Thakkor growled and reached for the sword he'd belted on in the cabin. "You ungrateful..."

A gentle, yet trembling hand stopped him from drawing the weapon. "Thakkor. No."

The rest of the men continued readying the longboat, while the other boat splashed into the sea. "Alicia, this ship is going down."

"But we can't."

"Damn it. You're right."

As Thakkor's battle-ready muscles relaxed, the pulleys holding up the second longboat squealed, the rope running through them as the last hope of escape dropped over the side. The final two sailors turned as one and dived over the railing to join their fellows.

Thakkor turned to his wife. "Is there any magic that can get us off here?"

"I... I don't think so."

"We've got to figure something out." His eyes darted about the ship, and then focused on something off in the distance. "Land."

Alicia followed his gaze and indeed saw an island in the distance — too far in the distance. "The waves are still too violent from the storm. We'll never be able to swim that far."

"So let's get closer." Thakkor grabbed her hand and started toward the stairs that ascended to the ship's wheel.

"Can you sail it?" Alicia asked as she followed her husband.

"Well enough to point us toward that island. It's the only chance we've got."

The couple rushed up the stairs and Thakkor grabbed the wheel. "Okay old girl, time to show us your captain was right."

Groaning wood and booming sails punctuated the ship's bow swinging toward the trees. Alicia held her breath, her knuckles turning white from gripping the magical staff she still carried. The ship completed its turn, and Thakkor kept it on course.

Second by second, the island loomed larger. Moment by moment, the water rushed in. Alicia could feel the deck beneath her feet slanting to the stern.

The water was winning.

"C'mon," Thakkor growled, his eyes fixed on the palms ahead as if he could rope them with his gaze and tow the ship to salvation. "Dammit. If the wind was directly behind us..."

Alicia's eyes lit up and she lifted her staff. "Thakkor, hold on tight."

He glanced back over his shoulder. "Hmm? The staff?"

A nod answered his question, and Alicia spoke the command word that floated into her memory.

"Whoa!" Thakkor exclaimed as the wind slammed into him. A great boom sounded from the sails as they snapped taut, filled to capacity. The stern lifted, buoyed by the force of the wind pushing against it from just above the surface of the sea.

Alicia had to grab the railing to keep her balance as the ship hurtled forward. Somehow, she maintained her concentration, keeping the wind both supporting the sinking stern of the ship and filling the sails.

"If this doesn't uproot the mast or rip the sails right off, it might just do the trick."

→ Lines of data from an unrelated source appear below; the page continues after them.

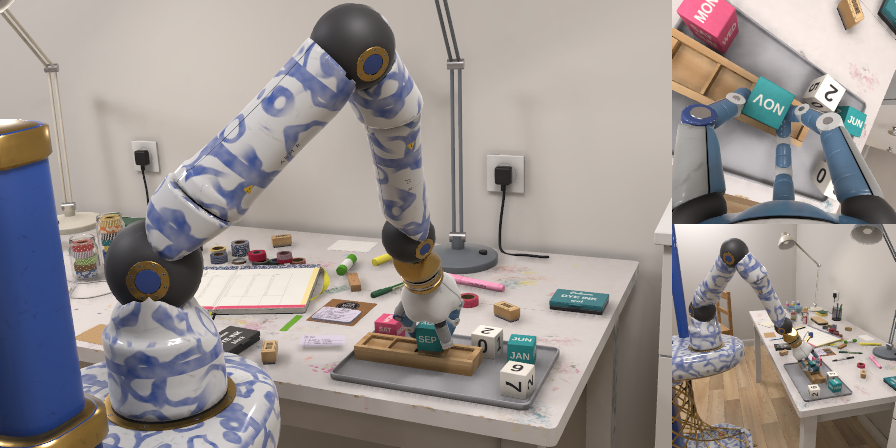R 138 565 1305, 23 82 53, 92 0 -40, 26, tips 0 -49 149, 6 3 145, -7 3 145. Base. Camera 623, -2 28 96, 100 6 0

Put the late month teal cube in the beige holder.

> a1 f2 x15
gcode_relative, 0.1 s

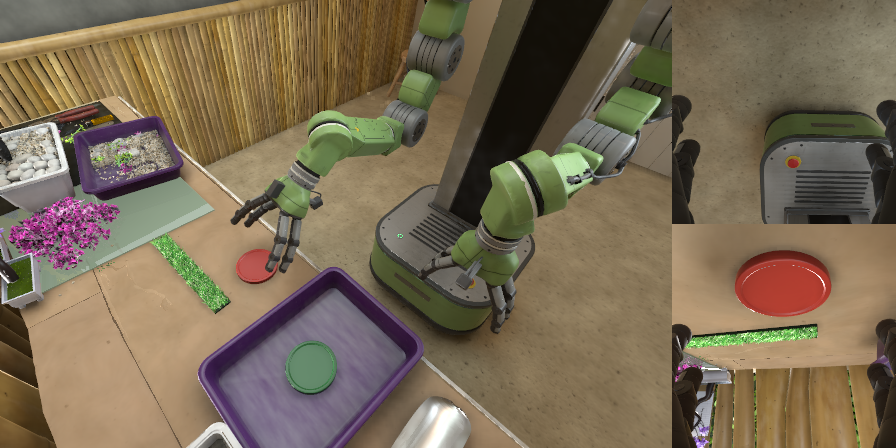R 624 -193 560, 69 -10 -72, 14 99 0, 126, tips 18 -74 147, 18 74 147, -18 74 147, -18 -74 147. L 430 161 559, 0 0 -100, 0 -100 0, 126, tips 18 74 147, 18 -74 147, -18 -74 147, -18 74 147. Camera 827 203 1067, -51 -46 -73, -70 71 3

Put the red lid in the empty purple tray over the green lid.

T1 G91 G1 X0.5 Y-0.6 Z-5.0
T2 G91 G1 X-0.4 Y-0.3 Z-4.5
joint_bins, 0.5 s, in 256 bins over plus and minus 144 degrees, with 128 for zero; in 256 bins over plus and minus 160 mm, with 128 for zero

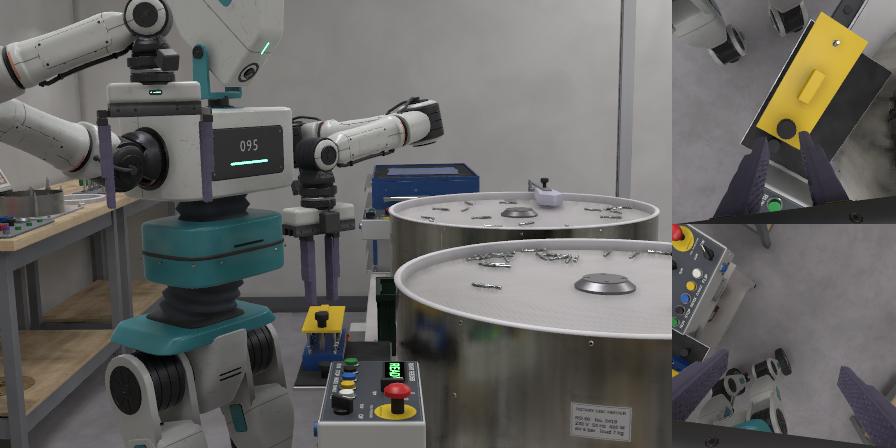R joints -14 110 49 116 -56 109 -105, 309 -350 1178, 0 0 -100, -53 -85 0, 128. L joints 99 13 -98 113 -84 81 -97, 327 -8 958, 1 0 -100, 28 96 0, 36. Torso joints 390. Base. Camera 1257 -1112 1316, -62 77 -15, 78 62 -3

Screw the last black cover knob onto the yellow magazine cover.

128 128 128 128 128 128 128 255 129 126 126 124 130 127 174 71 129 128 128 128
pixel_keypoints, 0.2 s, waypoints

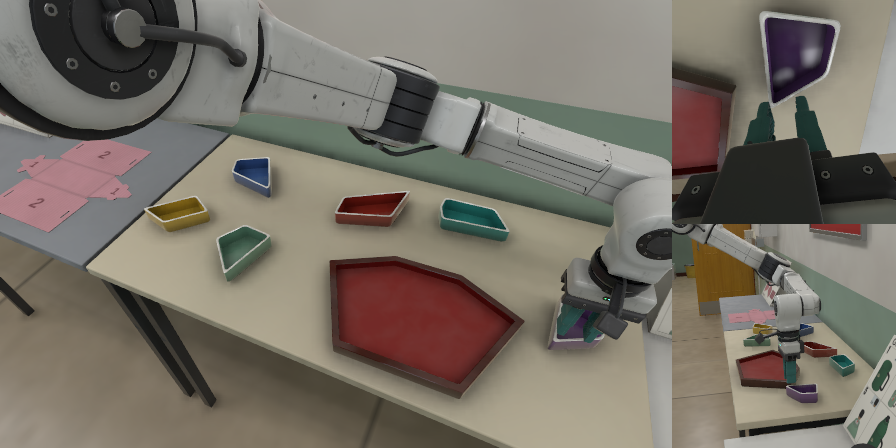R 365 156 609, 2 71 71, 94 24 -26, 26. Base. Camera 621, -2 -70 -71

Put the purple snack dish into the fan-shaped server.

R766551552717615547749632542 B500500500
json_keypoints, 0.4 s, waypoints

Seeing the smile on his face, Alicia couldn't help but match it. She couldn't count how many times they'd shared this moment over the last three years. The rush — the thrill of danger. Despite the dire circumstances, Alicia felt alive as the ship sped toward the safety of land.

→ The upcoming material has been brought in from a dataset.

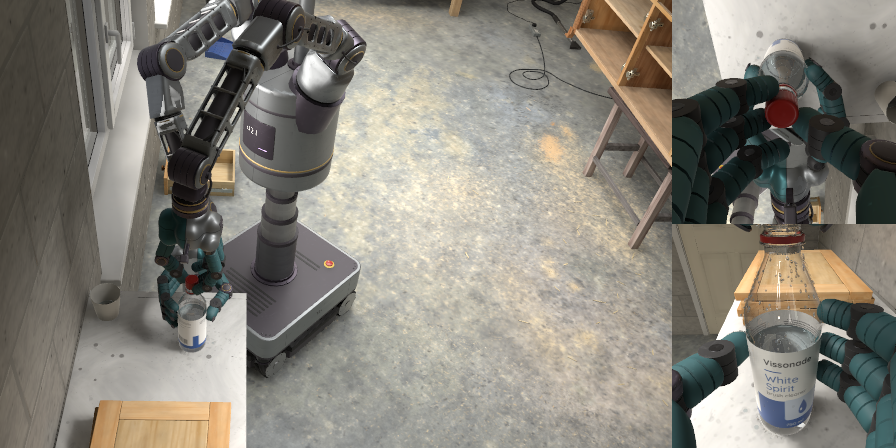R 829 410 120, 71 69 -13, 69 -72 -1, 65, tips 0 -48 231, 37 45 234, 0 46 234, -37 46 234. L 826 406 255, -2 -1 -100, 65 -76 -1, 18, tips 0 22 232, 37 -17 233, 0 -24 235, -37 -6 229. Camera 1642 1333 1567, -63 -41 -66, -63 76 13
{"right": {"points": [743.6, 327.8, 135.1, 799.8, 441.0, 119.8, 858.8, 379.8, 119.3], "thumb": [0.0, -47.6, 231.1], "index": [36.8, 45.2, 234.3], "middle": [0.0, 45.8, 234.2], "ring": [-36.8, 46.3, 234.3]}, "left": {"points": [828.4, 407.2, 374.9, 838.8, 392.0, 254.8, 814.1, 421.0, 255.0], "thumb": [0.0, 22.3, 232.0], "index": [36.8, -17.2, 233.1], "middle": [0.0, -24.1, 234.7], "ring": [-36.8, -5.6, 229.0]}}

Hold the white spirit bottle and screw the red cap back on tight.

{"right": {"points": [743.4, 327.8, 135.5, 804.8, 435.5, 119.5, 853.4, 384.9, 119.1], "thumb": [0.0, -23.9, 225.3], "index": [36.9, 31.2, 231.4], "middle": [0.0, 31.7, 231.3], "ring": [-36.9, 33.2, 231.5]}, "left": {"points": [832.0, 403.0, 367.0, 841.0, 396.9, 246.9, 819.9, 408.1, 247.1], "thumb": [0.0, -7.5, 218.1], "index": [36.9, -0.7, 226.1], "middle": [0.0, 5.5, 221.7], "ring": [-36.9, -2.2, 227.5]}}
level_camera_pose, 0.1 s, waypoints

Waves broke over the bow of the ship, soaking the deck as the water continued to rush in below. The ship slowed, the weight of the water stealing even the power of the magical wind.

"Do you think we're close enough?"

"We're gonna have to be. Poor old girl has given us about all she's got." Thakkor let go of the wheel and grabbed his wife's hand. "Let's go take a swim."

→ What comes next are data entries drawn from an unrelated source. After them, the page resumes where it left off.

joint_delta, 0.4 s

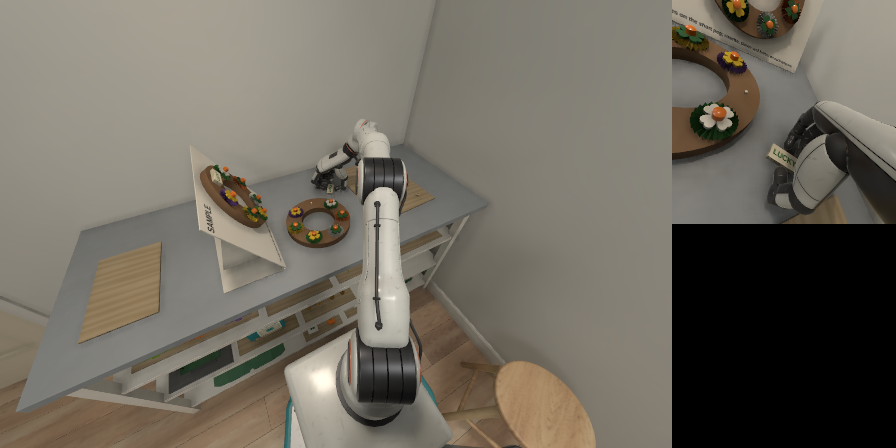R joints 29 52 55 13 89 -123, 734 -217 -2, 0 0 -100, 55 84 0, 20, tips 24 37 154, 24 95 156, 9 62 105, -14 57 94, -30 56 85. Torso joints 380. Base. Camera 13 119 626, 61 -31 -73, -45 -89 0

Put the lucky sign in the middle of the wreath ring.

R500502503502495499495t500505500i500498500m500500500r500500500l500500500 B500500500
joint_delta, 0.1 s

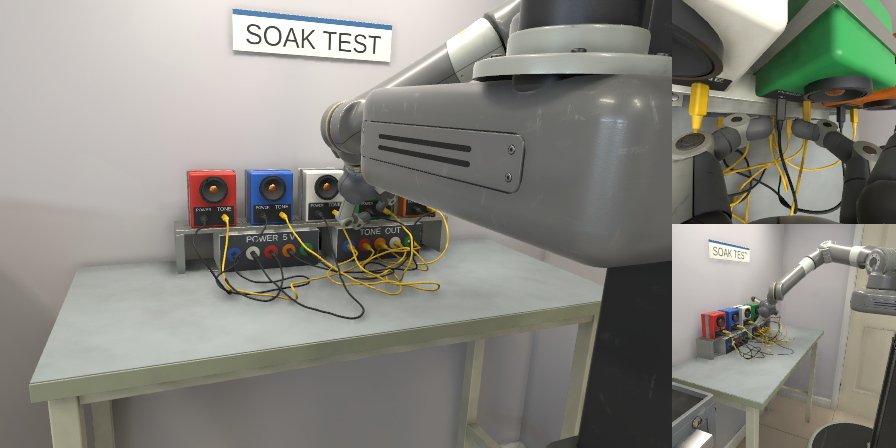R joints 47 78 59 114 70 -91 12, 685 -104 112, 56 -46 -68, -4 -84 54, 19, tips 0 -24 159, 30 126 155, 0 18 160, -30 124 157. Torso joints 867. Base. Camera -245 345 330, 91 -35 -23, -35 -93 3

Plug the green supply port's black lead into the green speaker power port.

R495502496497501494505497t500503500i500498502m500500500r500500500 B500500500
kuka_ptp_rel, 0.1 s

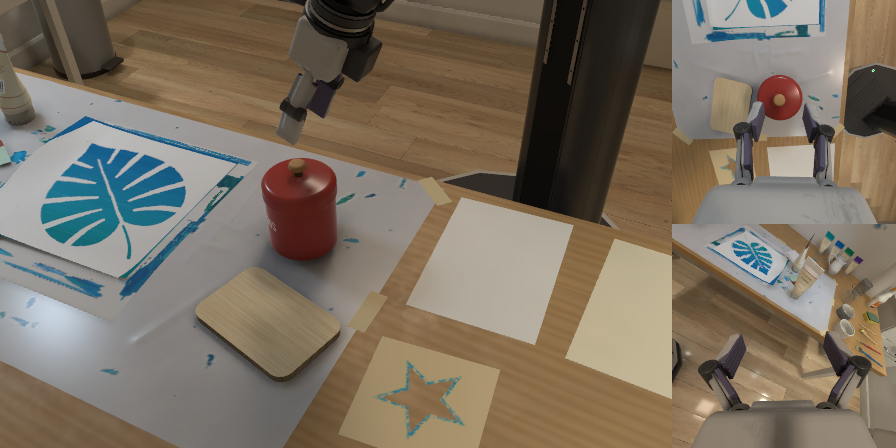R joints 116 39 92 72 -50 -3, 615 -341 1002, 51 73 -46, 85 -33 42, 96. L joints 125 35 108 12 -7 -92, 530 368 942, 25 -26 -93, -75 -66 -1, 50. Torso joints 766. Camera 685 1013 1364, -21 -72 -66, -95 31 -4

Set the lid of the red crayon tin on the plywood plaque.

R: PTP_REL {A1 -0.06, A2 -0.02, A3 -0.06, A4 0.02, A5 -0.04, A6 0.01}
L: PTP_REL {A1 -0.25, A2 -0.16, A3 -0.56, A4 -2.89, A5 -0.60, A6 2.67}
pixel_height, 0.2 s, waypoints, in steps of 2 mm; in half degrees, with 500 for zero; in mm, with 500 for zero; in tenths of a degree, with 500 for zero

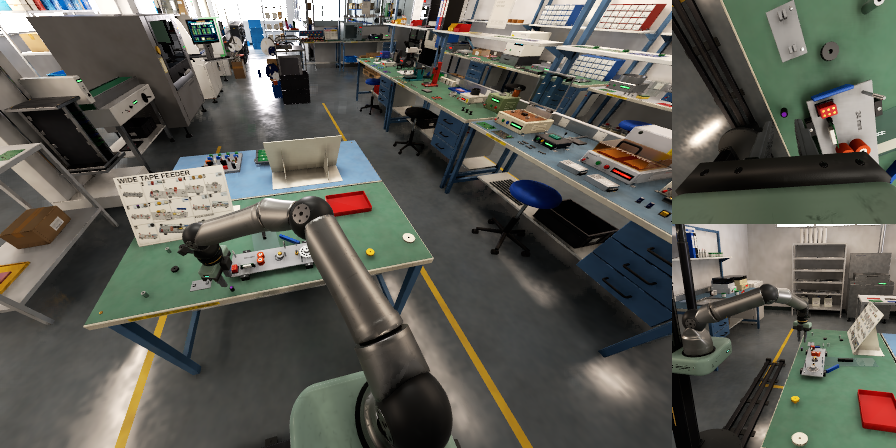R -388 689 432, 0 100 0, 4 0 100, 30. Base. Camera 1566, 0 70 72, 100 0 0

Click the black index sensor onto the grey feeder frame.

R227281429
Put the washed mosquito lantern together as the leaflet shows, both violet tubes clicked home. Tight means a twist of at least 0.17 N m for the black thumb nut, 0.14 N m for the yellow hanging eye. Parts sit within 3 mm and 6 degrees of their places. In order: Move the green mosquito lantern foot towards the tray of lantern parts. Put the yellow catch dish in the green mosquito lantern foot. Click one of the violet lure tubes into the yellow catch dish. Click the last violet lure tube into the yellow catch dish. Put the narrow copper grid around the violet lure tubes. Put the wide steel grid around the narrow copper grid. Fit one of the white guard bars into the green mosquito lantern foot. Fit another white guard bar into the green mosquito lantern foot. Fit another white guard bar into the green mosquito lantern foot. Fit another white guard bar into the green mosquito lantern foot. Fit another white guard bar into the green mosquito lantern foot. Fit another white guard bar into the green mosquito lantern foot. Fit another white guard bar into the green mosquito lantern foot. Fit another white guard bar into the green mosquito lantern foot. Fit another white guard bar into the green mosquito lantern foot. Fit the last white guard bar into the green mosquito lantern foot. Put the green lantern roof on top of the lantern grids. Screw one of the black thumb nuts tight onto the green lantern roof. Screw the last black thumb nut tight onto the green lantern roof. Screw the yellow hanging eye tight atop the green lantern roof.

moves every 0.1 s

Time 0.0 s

Alicia coughed and rolled over on her back, breathing hard from the exhausting swim.

"You okay?"

Alicia nodded and asked, "You?"

"Other than having sand in my draws."

After several minutes of catching his breath, Thakkor sat up and looked out to sea. The waves were littered with debris from the ship, and the longboats were nowhere in sight.

Alicia sat up and leaned against him, smiling when he slipped an arm behind her. "What do we do now?"

"Well, we don't have to worry about shelter. We've got your tent. That takes care of food and water, too."

Like the staff and bag Alicia carried, the tent was magical. When she spoke the command word, the small sculpture expanded into a large, fully furnished tent, complete with a tub. It even kept the temperature comfortable inside and somehow manifested bread and dried meat each time it was summoned.

"But how do we get home?" She asked, nestling her head against his broad chest.

"We'll figure it out." He stroked her wet hair. "We should probably get it up. After that swim, we should take it easy in this heat."

Alicia looked around and located a spot beyond the beach that looked fairly level. "There?"

"Looks good to me."

A few seconds later, the tent expanded. Alicia stepped inside with a welcome sigh as the magically cooled air washed over her.

"Whew, this feels good," Thakkor remarked as he followed her. He turned to look outside. "Nice view."

Alicia joined him in the doorway of the tent and had to agree. The beach was pure white sand, leading down to beautiful blue water. Palms shaded the tent, rustling in the now sedate breeze. The storm clouds had moved on, replaced by far friendlier, puffy white cousins. Seagulls sailed overhead, calling to each other.

It would be a perfect spot to relax for a few days — if they weren't marooned.

Almost able to feel the salt crusting in her hair as it dried, she said, "I'm going to wash up and change."

"I'll go take a look around. Maybe I can find a good fishing spot or something." Thakkor gave her a quick kiss and headed back outside to explore.

Alicia fought the urge to soak in the tub and just washed away the salt drying on her body. As she reached into her magical bag for clean clothes, something fell into her hand. Though she knew what it was by the feel of the leather cover, she pulled it out anyway.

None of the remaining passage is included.